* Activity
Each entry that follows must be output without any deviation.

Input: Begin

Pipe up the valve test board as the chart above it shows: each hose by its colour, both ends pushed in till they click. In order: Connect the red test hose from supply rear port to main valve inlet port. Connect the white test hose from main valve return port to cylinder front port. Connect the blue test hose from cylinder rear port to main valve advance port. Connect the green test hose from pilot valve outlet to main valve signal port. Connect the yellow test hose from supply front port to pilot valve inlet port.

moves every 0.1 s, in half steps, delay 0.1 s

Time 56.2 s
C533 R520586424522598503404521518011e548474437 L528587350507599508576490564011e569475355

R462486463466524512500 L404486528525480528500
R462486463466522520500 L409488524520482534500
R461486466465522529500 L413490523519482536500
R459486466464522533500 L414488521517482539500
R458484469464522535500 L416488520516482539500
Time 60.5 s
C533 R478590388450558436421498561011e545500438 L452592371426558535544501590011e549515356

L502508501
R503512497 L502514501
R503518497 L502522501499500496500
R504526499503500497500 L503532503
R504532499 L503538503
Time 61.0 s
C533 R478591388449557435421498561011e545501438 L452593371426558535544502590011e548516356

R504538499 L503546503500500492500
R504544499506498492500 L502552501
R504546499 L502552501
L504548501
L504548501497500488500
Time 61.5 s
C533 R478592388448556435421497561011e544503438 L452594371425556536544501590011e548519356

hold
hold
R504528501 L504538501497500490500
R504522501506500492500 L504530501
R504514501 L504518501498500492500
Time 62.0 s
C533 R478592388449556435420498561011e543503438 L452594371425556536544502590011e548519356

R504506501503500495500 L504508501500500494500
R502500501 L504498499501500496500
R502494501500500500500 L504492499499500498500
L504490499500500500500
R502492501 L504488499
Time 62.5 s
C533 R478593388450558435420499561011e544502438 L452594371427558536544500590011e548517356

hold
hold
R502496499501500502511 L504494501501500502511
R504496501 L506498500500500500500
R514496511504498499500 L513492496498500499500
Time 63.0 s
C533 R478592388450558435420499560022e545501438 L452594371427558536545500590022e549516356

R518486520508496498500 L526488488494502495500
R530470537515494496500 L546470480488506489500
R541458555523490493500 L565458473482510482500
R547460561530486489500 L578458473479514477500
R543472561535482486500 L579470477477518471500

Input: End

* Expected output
Pipe up the valve test board as the chart above it shows: each hose by its colour, both ends pushed in till they click. In order: Connect the red test hose from supply rear port to main valve inlet port. Connect the white test hose from main valve return port to cylinder front port. Connect the blue test hose from cylinder rear port to main valve advance port. Connect the green test hose from pilot valve outlet to main valve signal port. Connect the yellow test hose from supply front port to pilot valve inlet port.

moves every 0.1 s, in half steps, delay 0.1 s

Time 56.2 s
C533 R520586424522598503404521518011e548474437 L528587350507599508576490564011e569475355

R462486463466524512500 L404486528525480528500
R462486463466522520500 L409488524520482534500
R461486466465522529500 L413490523519482536500
R459486466464522533500 L414488521517482539500
R458484469464522535500 L416488520516482539500
Time 60.5 s
C533 R478590388450558436421498561011e545500438 L452592371426558535544501590011e549515356

L502508501
R503512497 L502514501
R503518497 L502522501499500496500
R504526499503500497500 L503532503
R504532499 L503538503
Time 61.0 s
C533 R478591388449557435421498561011e545501438 L452593371426558535544502590011e548516356

R504538499 L503546503500500492500
R504544499506498492500 L502552501
R504546499 L502552501
L504548501
L504548501497500488500
Time 61.5 s
C533 R478592388448556435421497561011e544503438 L452594371425556536544501590011e548519356

hold
hold
R504528501 L504538501497500490500
R504522501506500492500 L504530501
R504514501 L504518501498500492500
Time 62.0 s
C533 R478592388449556435420498561011e543503438 L452594371425556536544502590011e548519356

R504506501503500495500 L504508501500500494500
R502500501 L504498499501500496500
R502494501500500500500 L504492499499500498500
L504490499500500500500
R502492501 L504488499
Time 62.5 s
C533 R478593388450558435420499561011e544502438 L452594371427558536544500590011e548517356

hold
hold
R502496499501500502511 L504494501501500502511
R504496501 L506498500500500500500
R514496511504498499500 L513492496498500499500
Time 63.0 s
C533 R478592388450558435420499560022e545501438 L452594371427558536545500590022e549516356

R518486520508496498500 L526488488494502495500
R530470537515494496500 L546470480488506489500
R541458555523490493500 L565458473482510482500
R547460561530486489500 L578458473479514477500
R543472561535482486500 L579470477477518471500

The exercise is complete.